This version of the patch uses an anonymous union, so it only builds with
gcc 3.x. I'm working on an alternate version of the patch, but wanted to
get this one out for people to look at.
Dave McCracken
======================================================================
Dave McCracken IBM Linux Base Kernel Team 1-512-838-3059
dmccr@us.ibm.com T/L 678-3059
[-- Attachment #2: rmap-opt-2.5.25.diff --]
[-- Type: text/plain, Size: 6289 bytes --]
--- linux-2.5.25-rmap/./include/linux/mm.h Mon Jul 8 15:37:35 2002
+++ linux-2.5.25-rmap-opt/./include/linux/mm.h Tue Jul 9 13:28:32 2002
@@ -157,8 +157,11 @@
updated asynchronously */
struct list_head lru; /* Pageout list, eg. active_list;
protected by pagemap_lru_lock !! */
- struct pte_chain * pte_chain; /* Reverse pte mapping pointer.
+ union {
+ struct pte_chain * pte_chain; /* Reverse pte mapping pointer.
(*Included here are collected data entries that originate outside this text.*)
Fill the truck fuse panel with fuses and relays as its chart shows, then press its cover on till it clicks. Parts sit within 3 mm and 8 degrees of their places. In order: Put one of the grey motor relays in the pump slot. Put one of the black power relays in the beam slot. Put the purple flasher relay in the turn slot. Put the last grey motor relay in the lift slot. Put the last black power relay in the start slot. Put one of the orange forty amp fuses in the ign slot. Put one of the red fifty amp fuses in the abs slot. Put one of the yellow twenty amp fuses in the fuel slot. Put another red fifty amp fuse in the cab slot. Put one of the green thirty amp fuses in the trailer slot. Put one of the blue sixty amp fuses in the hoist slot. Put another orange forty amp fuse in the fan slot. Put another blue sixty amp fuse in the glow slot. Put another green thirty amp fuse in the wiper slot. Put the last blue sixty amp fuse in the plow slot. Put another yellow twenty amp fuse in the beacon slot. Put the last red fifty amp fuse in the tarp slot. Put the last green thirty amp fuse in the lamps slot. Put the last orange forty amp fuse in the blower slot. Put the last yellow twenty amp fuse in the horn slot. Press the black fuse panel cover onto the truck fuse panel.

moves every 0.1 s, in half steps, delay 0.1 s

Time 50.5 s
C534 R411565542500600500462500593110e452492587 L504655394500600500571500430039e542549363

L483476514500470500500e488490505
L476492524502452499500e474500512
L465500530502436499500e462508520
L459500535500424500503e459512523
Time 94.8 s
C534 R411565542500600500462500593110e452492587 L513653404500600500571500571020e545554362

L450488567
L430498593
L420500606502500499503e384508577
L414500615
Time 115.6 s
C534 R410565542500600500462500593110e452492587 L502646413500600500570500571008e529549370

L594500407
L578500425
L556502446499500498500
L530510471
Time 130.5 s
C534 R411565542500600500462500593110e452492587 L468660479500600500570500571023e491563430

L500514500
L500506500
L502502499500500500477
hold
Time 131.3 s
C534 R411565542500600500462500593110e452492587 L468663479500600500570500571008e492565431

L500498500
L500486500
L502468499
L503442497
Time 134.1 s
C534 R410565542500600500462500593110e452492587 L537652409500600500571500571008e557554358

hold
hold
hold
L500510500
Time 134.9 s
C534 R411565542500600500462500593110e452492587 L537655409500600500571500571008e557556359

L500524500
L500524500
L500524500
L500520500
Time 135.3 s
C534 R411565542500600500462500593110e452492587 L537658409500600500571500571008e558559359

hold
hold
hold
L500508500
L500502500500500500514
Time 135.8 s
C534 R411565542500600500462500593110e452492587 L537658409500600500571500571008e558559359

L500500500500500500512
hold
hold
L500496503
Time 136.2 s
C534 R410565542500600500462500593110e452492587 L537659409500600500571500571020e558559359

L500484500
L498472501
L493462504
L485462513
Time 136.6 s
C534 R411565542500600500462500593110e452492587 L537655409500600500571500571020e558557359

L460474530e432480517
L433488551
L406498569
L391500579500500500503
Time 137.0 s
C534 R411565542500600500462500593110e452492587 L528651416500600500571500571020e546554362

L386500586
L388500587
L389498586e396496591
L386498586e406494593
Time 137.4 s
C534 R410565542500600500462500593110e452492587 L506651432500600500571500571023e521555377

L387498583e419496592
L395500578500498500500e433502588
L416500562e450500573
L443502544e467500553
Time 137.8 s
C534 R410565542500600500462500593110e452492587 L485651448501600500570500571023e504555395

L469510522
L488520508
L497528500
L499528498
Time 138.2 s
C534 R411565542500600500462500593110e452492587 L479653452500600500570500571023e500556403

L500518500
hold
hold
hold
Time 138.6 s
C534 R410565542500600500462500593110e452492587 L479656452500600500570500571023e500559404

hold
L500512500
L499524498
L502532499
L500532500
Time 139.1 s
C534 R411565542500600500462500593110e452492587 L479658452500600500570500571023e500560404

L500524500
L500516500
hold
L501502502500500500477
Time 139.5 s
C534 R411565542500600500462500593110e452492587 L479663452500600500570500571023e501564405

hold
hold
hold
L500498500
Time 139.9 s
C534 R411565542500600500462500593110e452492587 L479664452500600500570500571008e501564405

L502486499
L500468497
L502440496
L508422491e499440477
* protected by PG_chainlock */
+ pte_t * pte_direct;
+ };
unsigned long private; /* mapping-private opaque data */
/*
--- linux-2.5.25-rmap/./include/linux/page-flags.h Mon Jul 8 15:37:35 2002
+++ linux-2.5.25-rmap-opt/./include/linux/page-flags.h Tue Jul 9 10:31:28 2002
@@ -66,6 +66,7 @@
#define PG_writeback 13 /* Page is under writeback */
#define PG_nosave 15 /* Used for system suspend/resume */
#define PG_chainlock 16 /* lock bit for ->pte_chain */
+#define PG_direct 17 /* ->pte_chain points directly at pte */
/*
* Global page accounting. One instance per CPU.
@@ -216,6 +217,12 @@
#define TestSetPageNosave(page) test_and_set_bit(PG_nosave, &(page)->flags)
#define ClearPageNosave(page) clear_bit(PG_nosave, &(page)->flags)
#define TestClearPageNosave(page) test_and_clear_bit(PG_nosave, &(page)->flags)
+
+#define PageDirect(page) test_bit(PG_direct, &(page)->flags)
+#define SetPageDirect(page) set_bit(PG_direct, &(page)->flags)
+#define TestSetPageDirect(page) test_and_set_bit(PG_direct, &(page)->flags)
+#define ClearPageDirect(page) clear_bit(PG_direct, &(page)->flags)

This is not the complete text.